Can I do random writes from a kernel without worrying about synchronization issues?

75 Views Asked by At

Consider a simple depth-of-field filter (my actual use case is similar). It loops over the image and scatters every pixel over a circular neighborhood of its. The radius of the neighborhood depends on the depth of the pixel - the closer the it is to the focal plane, the smaller the radius.

Note that I said "scatters" and not "gathers". In simpler image processing applications, you normally use the "gather" technique to perform an uniform Gaussian blur. IOW, you loop over the neighborhood of each pixel, and "gather" the nearby values into a weighted average. This works fine in that case, but if you make the blur kernel vary between pixels, while still using "gathering", you'll get a somewhat unrealistic effect. Such "space-variant filtering" scenarios are where "scattering" is different from "gathering".

To be clear: the scatter algo is something like this:

init resultImage to black
loop over sourceImage
    var c = fetch current pixel from sourceImage
    var toAdd = c * weight // weight < 1
    loop over circular neighbourhood of current sourcepixel
        add toAdd to current neighbor from resultImage

My question is: if I do a direct translation of this pseudocode to OpenCL, will there be synchronization issues due to different work-items simultaneously writing to the same output pixel?

Does the answer vary depending on whether I'm using Buffers or Images?

The course I'm reading suggests that there will be synchronization issues. But OTOH I read the source of Mandelbulber 1.21-2, which does a straightforward OpenCL DOF just like my above pseudocode, and it seems to work fine.

(the relevant code is in mandelbulber-opencl-1.21-2.orig/usr/share/cl/cl_DOF.cl and it's as follows)
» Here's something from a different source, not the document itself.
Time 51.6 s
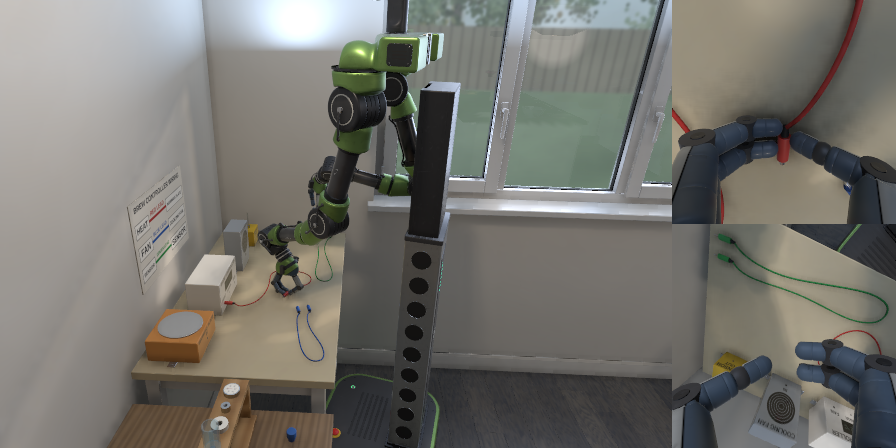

//*********************************************************
//                   MANDELBULBER
// kernel for DOF effect
// 
//
// author: Krzysztof Marczak
// contact: [email protected]
// licence: GNU GPL v3.0
//
//*********************************************************

typedef struct
{
    int width;
    int height;
    float focus;
    float radius;
} sParamsDOF;

typedef struct
{
    float z;
    int i;
} sSortZ;

//------------------ MAIN RENDER FUNCTION --------------------
kernel void DOF(__global ushort4 *in_image, __global ushort4 *out_image, __global sSortZ *zBuffer, sParamsDOF p)
{
    const unsigned int i = get_global_id(0);

    uint index = p.height * p.width - i - 1;
    int ii = zBuffer[index].i;

    int2 scr = (int2){ii % p.width, ii / p.width};
    float z = zBuffer[index].z;
    float blur = fabs(z - p.focus) / z * p.radius;
    blur = min(blur, 500.0f);
    float4 center = convert_float4(in_image[scr.x + scr.y * p.width]);
    float factor = blur * blur * sqrt(blur)* M_PI_F/3.0f;
    int blurInt = (int)blur;

    int2 scr2;
    int2 start = (int2){scr.x - blurInt, scr.y - blurInt};
    start = max(start, 0);
    int2 end = (int2){scr.x + blurInt, scr.y + blurInt};
    end = min(end, (int2){p.width - 1, p.height - 1});

    for (scr2.y = start.y; scr2.y <= end.y; scr2.y++)
    {
        for(scr2.x = start.x; scr2.x <= end.x; scr2.x++)
        {
            float2 d = scr - scr2;
            float r = length(d);
            float op = (blur - r) / factor;
            op = clamp(op, 0.0f, 1.0f);
            float opN = 1.0f - op;
            uint address = scr2.x + scr2.y * p.width;
            float4 old = convert_float4(out_image[address]);
            out_image[address] = convert_ushort4(opN * old + op * center);
        }
    }
}
1

There are 1 best solutions below

1
On

No, you can't without worrying about synchronization. If two work items scatter to the same location without synchronization, you have a race condition and won't get the correct results. Same for both buffers and images. With buffers you could use atomics, but they can slow down your code, especially when there is contention (but even when not). AFAIK, read/write images don't have atomic operations.